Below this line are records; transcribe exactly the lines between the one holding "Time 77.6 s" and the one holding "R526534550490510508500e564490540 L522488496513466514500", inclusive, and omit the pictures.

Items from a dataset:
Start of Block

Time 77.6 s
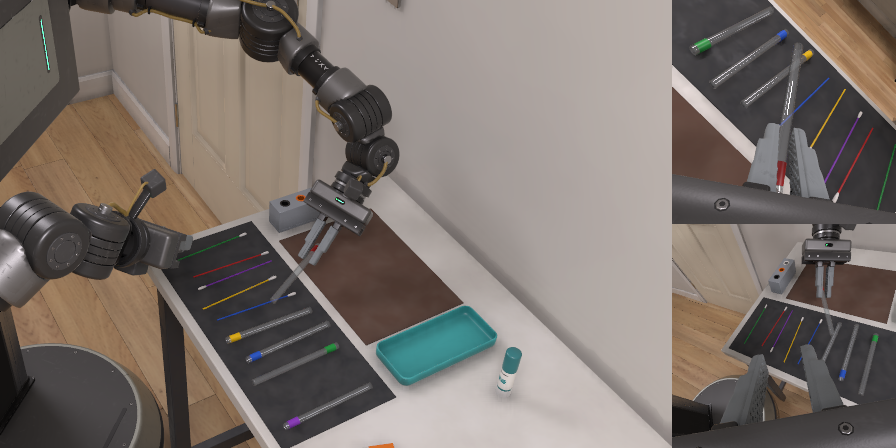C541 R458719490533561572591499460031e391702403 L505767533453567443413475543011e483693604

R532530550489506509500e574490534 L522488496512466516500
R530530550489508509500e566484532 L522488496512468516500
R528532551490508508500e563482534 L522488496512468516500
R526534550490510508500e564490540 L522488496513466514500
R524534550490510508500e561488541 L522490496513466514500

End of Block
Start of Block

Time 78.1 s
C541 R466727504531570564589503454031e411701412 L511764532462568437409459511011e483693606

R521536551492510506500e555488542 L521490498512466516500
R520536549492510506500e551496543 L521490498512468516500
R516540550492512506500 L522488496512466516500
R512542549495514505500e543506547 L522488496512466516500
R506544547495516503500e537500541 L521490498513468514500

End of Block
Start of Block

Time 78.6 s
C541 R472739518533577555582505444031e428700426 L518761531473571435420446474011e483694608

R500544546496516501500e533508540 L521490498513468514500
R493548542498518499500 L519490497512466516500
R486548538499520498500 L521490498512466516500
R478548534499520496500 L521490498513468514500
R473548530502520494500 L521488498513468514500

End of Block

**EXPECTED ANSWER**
Time 77.6 s
C541 R458719490533561572591499460031e391702403 L505767533453567443413475543011e483693604

R532530550489506509500e574490534 L522488496512466516500
R530530550489508509500e566484532 L522488496512468516500
R528532551490508508500e563482534 L522488496512468516500
R526534550490510508500e564490540 L522488496513466514500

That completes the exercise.